Since the front-end needs to consume the REST webservices, we need to tell nginx where to reverse-proxy the api calls to. Note that you will need to modify this file with your server ip address to work but I will explain all that in the next section again. Let's look at the nginx.conf file that is referenced by the dashboard Dockerfile

server {
	listen 80;  				# serve the webserver on port 80
	server_name localhost;
	access_log /var/log/nginx/host.access.log main;

	# this is where the you put your compiled html
	# this is the root for the webserver where the index.html will be served from
	location / {
		root /usr/share/nginx/html;
		index index.html index.htm;
	}

	# this is the reverse proxy for the user endpoint
	# note the port # 5500 which is which is what we used in the 
	# docker run -d -p 5500:80 command.
	location /api/users {
		proxy_pass http://192.168.1.69:5500;
	}

	# this is the reverse proxy for the user endpoint
	# note the port # 5501 which is which is what we used in the 
	# docker run -d -p 5501:80 command.
	location /api/product {
		proxy_pass http://192.168.1.69:5501;
	}
}

6. Save docker images for distribution [2 options]

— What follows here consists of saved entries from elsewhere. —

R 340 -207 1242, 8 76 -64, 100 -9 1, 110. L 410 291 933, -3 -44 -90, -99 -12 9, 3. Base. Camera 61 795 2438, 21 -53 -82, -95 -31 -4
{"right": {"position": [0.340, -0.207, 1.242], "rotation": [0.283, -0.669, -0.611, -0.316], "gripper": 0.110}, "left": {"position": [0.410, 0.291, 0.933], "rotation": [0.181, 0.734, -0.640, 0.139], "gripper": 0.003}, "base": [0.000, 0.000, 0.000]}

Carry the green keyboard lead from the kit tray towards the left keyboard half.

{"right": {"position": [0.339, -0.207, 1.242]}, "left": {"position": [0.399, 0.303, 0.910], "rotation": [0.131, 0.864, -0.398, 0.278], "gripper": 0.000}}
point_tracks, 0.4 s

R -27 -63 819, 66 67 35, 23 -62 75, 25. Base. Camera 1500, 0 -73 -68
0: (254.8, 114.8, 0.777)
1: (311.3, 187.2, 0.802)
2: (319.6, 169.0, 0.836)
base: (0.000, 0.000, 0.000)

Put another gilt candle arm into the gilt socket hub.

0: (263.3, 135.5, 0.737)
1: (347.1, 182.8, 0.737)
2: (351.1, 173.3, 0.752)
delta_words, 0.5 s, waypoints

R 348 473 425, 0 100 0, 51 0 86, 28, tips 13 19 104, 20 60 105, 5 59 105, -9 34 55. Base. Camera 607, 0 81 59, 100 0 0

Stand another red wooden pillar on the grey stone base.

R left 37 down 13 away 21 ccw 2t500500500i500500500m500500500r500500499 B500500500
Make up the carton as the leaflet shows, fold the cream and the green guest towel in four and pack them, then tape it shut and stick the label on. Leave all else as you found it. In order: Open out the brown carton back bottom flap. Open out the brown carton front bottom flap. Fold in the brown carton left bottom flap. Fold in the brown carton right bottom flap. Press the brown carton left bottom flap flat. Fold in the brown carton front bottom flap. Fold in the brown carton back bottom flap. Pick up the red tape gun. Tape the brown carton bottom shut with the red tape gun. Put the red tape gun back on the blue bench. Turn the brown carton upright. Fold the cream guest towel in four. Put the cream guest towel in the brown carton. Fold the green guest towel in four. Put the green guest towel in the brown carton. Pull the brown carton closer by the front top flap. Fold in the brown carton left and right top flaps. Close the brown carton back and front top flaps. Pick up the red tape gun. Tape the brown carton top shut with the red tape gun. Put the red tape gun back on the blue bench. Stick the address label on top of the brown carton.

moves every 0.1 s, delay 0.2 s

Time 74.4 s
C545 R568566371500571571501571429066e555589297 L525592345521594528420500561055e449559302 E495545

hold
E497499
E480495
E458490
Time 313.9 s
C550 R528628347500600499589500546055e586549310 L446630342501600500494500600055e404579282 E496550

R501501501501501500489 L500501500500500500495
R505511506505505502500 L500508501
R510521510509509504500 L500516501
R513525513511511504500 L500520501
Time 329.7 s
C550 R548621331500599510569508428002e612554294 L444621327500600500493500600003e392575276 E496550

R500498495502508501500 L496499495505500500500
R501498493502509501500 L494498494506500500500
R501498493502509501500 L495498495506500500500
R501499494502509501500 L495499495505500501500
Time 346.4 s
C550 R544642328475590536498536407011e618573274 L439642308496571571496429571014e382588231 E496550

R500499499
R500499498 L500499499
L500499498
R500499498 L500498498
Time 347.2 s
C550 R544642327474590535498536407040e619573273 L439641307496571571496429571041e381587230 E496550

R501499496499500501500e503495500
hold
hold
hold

Option 1 is to save an image based on the created container

# save the container into a tar file that can be transmitted.
docker save [container-id] > myImage.tar

# The tar file can then be reloaded into another target device.
# the tar file will be loaded into a docker image that can be used.
docker load < myImage.tar

Option 2 is to use docker hub which is the direction I chose.

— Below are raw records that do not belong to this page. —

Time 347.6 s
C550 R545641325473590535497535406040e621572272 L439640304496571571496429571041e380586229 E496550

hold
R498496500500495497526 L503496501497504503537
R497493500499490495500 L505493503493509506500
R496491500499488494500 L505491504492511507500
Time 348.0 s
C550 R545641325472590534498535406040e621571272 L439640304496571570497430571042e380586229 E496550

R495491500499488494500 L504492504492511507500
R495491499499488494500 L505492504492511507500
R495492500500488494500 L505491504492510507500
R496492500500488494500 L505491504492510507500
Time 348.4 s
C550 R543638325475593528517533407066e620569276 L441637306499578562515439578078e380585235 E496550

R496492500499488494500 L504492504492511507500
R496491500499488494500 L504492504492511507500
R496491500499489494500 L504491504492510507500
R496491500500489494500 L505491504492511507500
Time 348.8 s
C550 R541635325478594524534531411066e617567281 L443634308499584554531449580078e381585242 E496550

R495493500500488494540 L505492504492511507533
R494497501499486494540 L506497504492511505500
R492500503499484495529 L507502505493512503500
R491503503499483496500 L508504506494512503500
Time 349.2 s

• Create an account on hub.docker.com
• In this example, I created 4 repositories.
  • wickedcool/hello-microservices-dashboard
  • wickedcool/hello-microservices-authapi
  • wickedcool/hello-microservices-productapi
  • wickedcool/hello-microservices-mongo

# On the Pi, I pushed the docker images to the repository.
	
# for convenience, I installed the nano editor in the product-api and user-api containers prior to creating the docker image.
docker exec -it [container-id] bash
apt update
apt install nano
exit # go back to the pi shell
	
# login to docker on the Pi.
docker login 
	
# save the docker container into an image and name it exactly as what you named in the docker hub repo.
docker commit [containerId] wickedcool/microservices-mongo:initial
	
# check to see that this new image is created.
docker images 
	
# push the image up to the repository.
docker push wickedcool/microservices-mongo:initial
	
# to use this image on the repository on another device.
docker pull wickedcool/microservices-mongo:initial.

# repeat for the other user-api, product-api and dashboard containers/images

Thanks for reading and I hope this gives you a high-level view of how to use Docker as microservices.